If you haven’t already, you need to start thinking about how consumers may interact with your business via mobile devices. According to comScore’s latest report, “2012 Mobile Future in Focus,” smartphone ownership nearly doubled in 2011 alone (more than 100 million Americans now have a smartphone) and a growing number of consumers are using them to perform activities such as search, email, social networking, and shopping.

Here are a few highlights from the report and why these mobile trends should matter to you.

Nearly 50% of U.S. and Canadian mobile subscribers used mobile browsers. That means they’re potentially visiting your website while on their smartphone, tablet, or other mobile device with access to the web. If your website is not optimized to look good or be functional on these devices, you could be providing an unsatisfactory user experience or even losing customers.

Tips on getting your site ready for mobile devices: choose blog/website templates that utilize responsive design or that are mobile-friendly; choose an ecommerce solution that offers a mobile version of your store site in parallel with the ‘regular’ version; or use tools like Mobify to create a mobile version of your existing site.

40.8% of U.S. consumers used email via their mobile device. If the emails you send to prospects and/or customers—like eNewsletters, promotional offers, order confirmation emails, etc.—are not optimized for viewing on smaller screens, then you could be providing an unsatisfactory user experience or missing out on opportunities to close more business.

For tips on designing emails that work well on both desktop and mobile devices, check out the article, “6 Tips for Optimizing Email for Mobile.”

26.5% of U.S. consumers accessed maps on their mobile device. Maps give consumers the ability to search for businesses around their current location or find routes to get to a local business. To reach these consumers, ensure that your business’s location not only shows up on the maps that they’re accessing, but that the information about your businesses is accurate and kept up to date.

Now, you may be asking, “How do I get my business listed on iPhone maps?” Much of the data displayed on mapping applications comes from Google. If you haven’t already, set up a Google Places page for your business. Be sure to choose the category that best describes your business from a consumer’s perspective and include a keyword-rich description. For example, people often use these maps to search for local businesses via general terms like “restaurants”, “shoe repair”, “book store”, and so on. Additionally, if there are industry specific mobile applications that have mapping features that help consumers find local businesses, make sure your business has a profile set up on those too (I’m thinking about apps like Urbanspoon, for example).
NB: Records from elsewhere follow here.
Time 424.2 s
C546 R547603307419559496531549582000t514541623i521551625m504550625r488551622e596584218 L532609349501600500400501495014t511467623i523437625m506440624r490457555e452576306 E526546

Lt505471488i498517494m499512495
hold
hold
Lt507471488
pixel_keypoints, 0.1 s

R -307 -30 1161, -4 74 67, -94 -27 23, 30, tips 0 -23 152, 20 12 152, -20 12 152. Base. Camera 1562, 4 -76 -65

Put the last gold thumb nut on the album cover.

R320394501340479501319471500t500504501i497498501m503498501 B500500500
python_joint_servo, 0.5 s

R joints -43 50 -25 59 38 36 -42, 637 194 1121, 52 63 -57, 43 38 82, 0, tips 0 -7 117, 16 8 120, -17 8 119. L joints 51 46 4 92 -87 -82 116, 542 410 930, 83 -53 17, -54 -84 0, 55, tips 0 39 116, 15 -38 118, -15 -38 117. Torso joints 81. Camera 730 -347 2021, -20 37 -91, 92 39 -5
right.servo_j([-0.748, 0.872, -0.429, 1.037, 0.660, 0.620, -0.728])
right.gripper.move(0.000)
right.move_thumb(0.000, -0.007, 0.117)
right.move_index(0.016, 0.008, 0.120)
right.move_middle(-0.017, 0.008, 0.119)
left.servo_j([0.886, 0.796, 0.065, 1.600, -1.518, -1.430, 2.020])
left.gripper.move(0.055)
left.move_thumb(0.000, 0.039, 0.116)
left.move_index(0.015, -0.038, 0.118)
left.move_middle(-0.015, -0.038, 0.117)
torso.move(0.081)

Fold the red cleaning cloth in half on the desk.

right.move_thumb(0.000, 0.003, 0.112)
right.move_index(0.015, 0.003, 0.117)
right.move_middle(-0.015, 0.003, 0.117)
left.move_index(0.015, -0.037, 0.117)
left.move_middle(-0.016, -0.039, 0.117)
Believe it or not, this trend can also help businesses track the efficacy of offline marketing efforts to engage local consumers and get them into stores. Wingstop recently launched a local direct mail campaign that gave postcard recipients the ability to scan a QR code to get driveway-to-store driving directions on their mobile device. Since each QR code is unique and associated with a mail recipient, Wingstop can track when it was scanned and who scanned it (valuable information for organizing follow-up marketing campaigns).

Postcard that allows customers to scan a qr code or text a phrase to a shortcode to get door-to-door driving directions on their mobile device. Wing Stop card produced by QuantumDigital, Inc.

Postcard that allows customers to scan a qr code or text a phrase to a shortcode to get door-to-door driving directions on their mobile device. Wingstop card produced by QuantumDigital, Inc.

12.2% of U.S. consumers accessed online retail through their mobile device.

More and more people are making purchases directly from their mobile devices through mobile-friendly ecommerce sites and mobile applications. This capability, for many industries, reduces inbound calls and eliminates order errors by allowing consumers to place and confirm orders themselves. As a business owner, ensuring your site is easy to navigate on mobile devices will help remove potential barriers that could prevent or stop a purchase from your mobile audience.

The comScore study also noted that users are increasingly relying on their smartphones to comparison shop, research product features, and share their shopping experience with friends. Keep this in mind when developing content. Make is easy for consumers to find and share information on your website.

1 in 5 U.S. smartphone owners scanned a QR code with their phone.

There’s been plenty of debate about QR codes. Should they stay or should they go? The marketers that are using them in smart ways will argue that QR codes have value and aren’t going anywhere this year. As more consumers are presented with relevant reasons to scan the codes and as more marketers become aware of the tracking capabilities of unique codes, their usage may ramp up instead of down.